VMs are abruptly getting shutdown
-
Is this only occurring with some VMs or all of them? Have you checked the logs for any clues? https://docs.xcp-ng.org/troubleshooting/log-files/
-
We have faced multiple occurrences of server failures while using xcp-ng.
We are using version 8.2.0 And ISO is booted on HPE physical servers.the device shuts down unexpectedly causing the Virtual machines in the server to crash and leading to a downtime of our running application.We tried to analyze the log files of the bay and the VM both but could not find any such result that could prove why the bay was shut down.Please guide step by step how to analyze & resolve the issue -
This appears to be the same issue that you posted about back in January. Why haven't these hosts been updated to 8.2.1 and fully patched?
-
will the issue be resolved after the upgrade???How can we determine the reason for virtual machines shutting down automatically?
-
will the issue be resolved after the upgrade???
Maybe... but you won't know until you try it.
How can we determine the reason for virtual machines shutting down automatically?
If your hosts are failing, then that would explain why the VMs are shutting down.
- Which model of HPE servers are you running?
- What version of the BIOS is currently installed?
- What brand of NICs are installed?
-
@Danp
1.We utilize the HPE ProLiant BL460c Gen10 server model.
2.Our BIOS version is 2.72_09-29-2022.
3.We have deployed network interface cards (NICs) manufactured by Emulex Corporation. -
@lritinfra said in VMs are abruptly getting shutdown:
Our BIOS version is 2.72_09-29-2022.
Once again, you are not current on patching your systems as there have been 6 new BIOS releases since that one.
-
@Danp We're utilizing a total of 16 bays with same bios & same xcpng iso, but why did this issue occur specifically in only two or three bays of production?
-
Faulty memory / hardware?
-
@lritinfra Are there any entries in the logs on the HPE iLO as its health monitoring may give you some clues?
Depending on maintenance for those problematic servers is it possible to run Intelligent Provisioning then have it perform the in depth tests of Insight Diagnostics tools?
The Insight Diagnostics tools will test all parts of the system hardware including, drives, memory, storage etc. Letting you know about any parts which fail these tests.
As well as more thoroughly than the non-in depth tests so is more likely to ferret out any hardware issues, as long as its up to date so it can notice any issues if and when firmware on hardware is tested.
-
@john-c We've reviewed both the vm and Bay logs and found no records related to the shutdown. Currently, Intelligent Provisioning is disabled in our system, and we're unable to enable it as we're currently in production.
-
@lritinfra said in VMs are abruptly getting shutdown:
@john-c We've reviewed both the vm and Bay logs and found no records related to the shutdown. Currently, Intelligent Provisioning is disabled in our system, and we're unable to enable it as we're currently in production.

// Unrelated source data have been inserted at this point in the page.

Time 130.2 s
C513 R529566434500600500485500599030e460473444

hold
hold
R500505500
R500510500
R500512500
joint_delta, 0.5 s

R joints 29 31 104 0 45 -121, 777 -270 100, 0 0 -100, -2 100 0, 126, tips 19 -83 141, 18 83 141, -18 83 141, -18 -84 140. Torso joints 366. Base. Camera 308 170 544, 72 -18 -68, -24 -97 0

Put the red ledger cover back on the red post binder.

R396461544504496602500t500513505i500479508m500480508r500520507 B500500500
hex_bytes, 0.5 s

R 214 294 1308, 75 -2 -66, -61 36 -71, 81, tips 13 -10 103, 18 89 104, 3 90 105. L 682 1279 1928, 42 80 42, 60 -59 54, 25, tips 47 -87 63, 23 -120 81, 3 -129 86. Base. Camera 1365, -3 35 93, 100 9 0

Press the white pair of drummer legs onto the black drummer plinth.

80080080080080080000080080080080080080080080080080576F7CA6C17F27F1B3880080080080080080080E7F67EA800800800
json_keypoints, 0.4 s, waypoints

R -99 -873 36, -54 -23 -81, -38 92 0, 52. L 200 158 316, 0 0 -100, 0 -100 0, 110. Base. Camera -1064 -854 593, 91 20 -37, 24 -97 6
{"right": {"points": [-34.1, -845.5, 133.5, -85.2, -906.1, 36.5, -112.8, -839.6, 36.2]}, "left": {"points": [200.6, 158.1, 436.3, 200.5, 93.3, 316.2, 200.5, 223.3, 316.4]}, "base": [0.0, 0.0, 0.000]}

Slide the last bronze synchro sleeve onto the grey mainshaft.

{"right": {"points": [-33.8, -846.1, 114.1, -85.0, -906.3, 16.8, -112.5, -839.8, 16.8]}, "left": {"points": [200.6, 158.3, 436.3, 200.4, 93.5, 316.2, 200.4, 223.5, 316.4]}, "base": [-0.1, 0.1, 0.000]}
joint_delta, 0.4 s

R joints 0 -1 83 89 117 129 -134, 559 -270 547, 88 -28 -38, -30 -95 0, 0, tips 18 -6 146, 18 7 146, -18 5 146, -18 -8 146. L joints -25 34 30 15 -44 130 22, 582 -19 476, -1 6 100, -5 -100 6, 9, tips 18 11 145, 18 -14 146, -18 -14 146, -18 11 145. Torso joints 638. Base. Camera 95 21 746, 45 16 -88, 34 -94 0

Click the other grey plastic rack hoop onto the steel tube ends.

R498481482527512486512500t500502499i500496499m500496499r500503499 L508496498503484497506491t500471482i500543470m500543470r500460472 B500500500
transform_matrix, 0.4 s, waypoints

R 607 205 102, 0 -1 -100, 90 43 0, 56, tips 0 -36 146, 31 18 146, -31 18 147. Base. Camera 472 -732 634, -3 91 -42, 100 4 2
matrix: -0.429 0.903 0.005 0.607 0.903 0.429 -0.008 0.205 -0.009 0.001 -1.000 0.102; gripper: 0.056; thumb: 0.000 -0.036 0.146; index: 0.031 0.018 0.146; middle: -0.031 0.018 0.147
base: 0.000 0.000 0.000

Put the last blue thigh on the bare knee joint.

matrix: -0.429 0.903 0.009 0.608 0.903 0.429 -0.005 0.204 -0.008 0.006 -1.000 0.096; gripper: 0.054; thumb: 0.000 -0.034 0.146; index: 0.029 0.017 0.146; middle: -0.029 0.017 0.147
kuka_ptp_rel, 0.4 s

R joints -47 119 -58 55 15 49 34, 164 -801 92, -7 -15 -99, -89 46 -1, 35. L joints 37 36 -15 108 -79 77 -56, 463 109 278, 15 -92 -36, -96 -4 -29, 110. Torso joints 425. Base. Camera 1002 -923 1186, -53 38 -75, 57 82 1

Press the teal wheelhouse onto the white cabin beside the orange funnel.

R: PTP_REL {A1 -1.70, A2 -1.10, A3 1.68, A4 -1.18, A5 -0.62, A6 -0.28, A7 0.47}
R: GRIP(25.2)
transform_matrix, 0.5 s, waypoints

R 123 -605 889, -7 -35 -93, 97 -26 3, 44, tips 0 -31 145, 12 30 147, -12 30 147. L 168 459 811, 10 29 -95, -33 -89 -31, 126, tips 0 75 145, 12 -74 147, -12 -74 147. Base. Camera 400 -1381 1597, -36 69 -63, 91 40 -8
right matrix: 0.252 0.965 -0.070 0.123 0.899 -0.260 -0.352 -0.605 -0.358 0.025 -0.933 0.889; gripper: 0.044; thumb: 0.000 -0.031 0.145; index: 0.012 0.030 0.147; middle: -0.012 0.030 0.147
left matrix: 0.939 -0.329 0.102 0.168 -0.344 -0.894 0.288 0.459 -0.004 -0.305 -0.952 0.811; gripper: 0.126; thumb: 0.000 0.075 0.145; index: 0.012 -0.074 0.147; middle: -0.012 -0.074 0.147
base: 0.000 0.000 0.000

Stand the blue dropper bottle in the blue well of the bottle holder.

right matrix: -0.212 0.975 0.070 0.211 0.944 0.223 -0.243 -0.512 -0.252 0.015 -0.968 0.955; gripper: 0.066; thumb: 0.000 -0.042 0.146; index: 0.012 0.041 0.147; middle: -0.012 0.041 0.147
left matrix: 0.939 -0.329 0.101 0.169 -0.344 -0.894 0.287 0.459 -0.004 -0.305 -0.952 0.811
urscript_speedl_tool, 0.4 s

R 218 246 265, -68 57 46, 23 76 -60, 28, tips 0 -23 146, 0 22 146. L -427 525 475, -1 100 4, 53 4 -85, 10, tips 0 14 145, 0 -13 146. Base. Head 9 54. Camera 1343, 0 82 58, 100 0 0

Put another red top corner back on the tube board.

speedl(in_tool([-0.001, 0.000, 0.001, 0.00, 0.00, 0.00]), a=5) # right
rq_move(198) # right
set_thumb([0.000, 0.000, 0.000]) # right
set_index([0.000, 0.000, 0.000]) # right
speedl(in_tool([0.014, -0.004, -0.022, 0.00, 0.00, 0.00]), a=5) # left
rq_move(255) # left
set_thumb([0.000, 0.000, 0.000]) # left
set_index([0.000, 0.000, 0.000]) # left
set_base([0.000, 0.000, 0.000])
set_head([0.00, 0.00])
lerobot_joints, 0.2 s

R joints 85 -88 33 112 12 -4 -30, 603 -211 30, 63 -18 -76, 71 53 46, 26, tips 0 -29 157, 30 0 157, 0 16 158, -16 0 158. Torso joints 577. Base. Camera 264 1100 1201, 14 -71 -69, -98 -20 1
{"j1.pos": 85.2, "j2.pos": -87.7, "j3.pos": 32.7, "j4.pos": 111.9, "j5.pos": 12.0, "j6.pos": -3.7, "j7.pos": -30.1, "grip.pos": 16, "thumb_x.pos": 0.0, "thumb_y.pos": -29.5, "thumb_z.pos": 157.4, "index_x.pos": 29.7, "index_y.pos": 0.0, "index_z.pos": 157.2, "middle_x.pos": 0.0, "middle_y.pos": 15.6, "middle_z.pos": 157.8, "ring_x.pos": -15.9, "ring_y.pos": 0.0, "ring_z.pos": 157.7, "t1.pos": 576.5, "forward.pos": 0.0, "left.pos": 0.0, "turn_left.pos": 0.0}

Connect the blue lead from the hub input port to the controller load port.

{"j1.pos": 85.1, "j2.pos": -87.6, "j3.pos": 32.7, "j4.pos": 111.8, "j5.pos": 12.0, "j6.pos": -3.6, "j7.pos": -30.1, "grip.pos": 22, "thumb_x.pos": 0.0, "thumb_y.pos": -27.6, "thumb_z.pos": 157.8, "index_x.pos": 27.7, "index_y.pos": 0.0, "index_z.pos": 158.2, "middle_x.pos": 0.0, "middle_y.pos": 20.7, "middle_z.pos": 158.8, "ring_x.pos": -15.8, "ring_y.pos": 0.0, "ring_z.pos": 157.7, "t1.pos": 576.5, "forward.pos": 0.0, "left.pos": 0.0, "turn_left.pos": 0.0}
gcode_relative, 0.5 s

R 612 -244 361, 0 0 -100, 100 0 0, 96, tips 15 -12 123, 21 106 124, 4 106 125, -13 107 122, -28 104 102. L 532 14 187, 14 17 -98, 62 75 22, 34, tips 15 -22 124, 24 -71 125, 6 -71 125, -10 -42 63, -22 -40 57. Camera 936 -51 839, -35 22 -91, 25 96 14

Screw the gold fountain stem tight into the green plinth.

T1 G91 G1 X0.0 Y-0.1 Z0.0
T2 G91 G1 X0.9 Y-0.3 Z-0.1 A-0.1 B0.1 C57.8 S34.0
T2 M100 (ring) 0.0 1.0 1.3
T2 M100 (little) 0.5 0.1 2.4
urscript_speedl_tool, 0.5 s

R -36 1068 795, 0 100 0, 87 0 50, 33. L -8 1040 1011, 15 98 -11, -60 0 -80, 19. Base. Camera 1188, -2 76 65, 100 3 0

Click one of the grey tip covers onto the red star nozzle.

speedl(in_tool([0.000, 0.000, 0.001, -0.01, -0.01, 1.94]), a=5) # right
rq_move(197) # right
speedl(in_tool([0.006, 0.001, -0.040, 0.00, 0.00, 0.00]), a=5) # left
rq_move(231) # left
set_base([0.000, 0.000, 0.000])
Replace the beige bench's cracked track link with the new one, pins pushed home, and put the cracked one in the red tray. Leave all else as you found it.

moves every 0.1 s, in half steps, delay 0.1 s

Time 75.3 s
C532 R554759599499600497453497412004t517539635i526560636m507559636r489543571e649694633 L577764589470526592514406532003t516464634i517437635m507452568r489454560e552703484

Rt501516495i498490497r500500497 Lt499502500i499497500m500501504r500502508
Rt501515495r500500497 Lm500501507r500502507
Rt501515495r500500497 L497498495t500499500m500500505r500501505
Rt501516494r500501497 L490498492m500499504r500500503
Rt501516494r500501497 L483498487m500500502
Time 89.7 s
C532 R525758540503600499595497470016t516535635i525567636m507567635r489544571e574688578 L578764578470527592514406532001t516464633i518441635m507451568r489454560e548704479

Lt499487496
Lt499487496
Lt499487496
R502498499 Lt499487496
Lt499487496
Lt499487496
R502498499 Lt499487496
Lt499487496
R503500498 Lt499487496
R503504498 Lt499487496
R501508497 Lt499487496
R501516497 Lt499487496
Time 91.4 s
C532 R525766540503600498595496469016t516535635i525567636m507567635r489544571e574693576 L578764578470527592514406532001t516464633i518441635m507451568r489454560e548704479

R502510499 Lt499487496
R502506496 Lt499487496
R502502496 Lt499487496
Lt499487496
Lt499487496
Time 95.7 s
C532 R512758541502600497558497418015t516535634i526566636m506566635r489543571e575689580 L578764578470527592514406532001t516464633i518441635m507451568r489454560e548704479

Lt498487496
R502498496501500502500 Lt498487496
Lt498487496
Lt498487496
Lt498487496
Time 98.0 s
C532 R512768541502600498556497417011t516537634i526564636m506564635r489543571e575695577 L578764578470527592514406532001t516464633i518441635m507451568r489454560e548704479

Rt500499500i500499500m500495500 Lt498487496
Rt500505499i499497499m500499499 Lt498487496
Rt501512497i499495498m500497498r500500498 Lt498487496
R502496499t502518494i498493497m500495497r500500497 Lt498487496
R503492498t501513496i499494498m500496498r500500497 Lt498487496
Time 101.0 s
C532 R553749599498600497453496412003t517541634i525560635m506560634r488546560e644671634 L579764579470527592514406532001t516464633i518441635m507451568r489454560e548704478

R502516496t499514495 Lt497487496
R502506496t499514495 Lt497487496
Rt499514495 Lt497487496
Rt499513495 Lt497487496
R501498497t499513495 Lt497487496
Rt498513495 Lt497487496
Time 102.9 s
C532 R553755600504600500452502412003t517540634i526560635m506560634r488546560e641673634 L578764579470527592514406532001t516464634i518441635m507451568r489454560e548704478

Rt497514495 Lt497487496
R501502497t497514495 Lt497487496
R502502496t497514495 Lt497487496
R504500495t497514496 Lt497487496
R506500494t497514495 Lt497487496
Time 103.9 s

Unfortunately HPE Intelligent Provisioning is the most reliable way to run the hardware diagnostics. As the online version of Insight Diagnostics are only available on Windows or Linux. Though XCP-ng is Linux based, its not a good idea to install and run the Linux version, due this being a custom instance of Linux dedicated to being a hypervisor host.
HPE Insight Diagnostics Online also needs direct access to the hardware in order to work, so can't be in a VM.
As the software package can likely lead to a broken instance of XCP-ng, that's if the software is even compatible enough to be able to run in a reliable manner.
Is there any policies or processes that can be carried out temporarily to run the tests?
As with this repeated abrupt shutdown of the VMs, can't be doing them any good and the servers themselves. Because crashes at the wrong moment, can really do a number to data. One such wrong moment is if the VM or app running on it is writing data, as the event leads to an interruption to the writing action, thus leaving the file incomplete due to invalid data causing corruption.
-
@lritinfra Something to consider also the HPE Intelligent Provisioning is the main way, outside of HPE iLO, HPE SUM or HPE SPP to update the server's hardware firmware. If you aren't using individual RPMs or SCEXE files for the task. With HPE Intelligent Provisioning and HPE SPP being able to update, both firmware and BIOS.
As not all of the updates for firmware will be in a compatible format, for use with HPE iLO. I'm not sure if it has changed but an Administrator Password set on the BIOS (at minimum), also locks out (disables) access to the Erase option on the HPE Intelligent Provisioning. At least it does on my only HPE Server running an up to date BIOS, HPE iLO and HPE Intelligent Provisioning.
Thus disabled HPE Intelligent Provisioning doesn't help with being up to date enough to fix vulnerabilities and bugs at hardware or firmware level.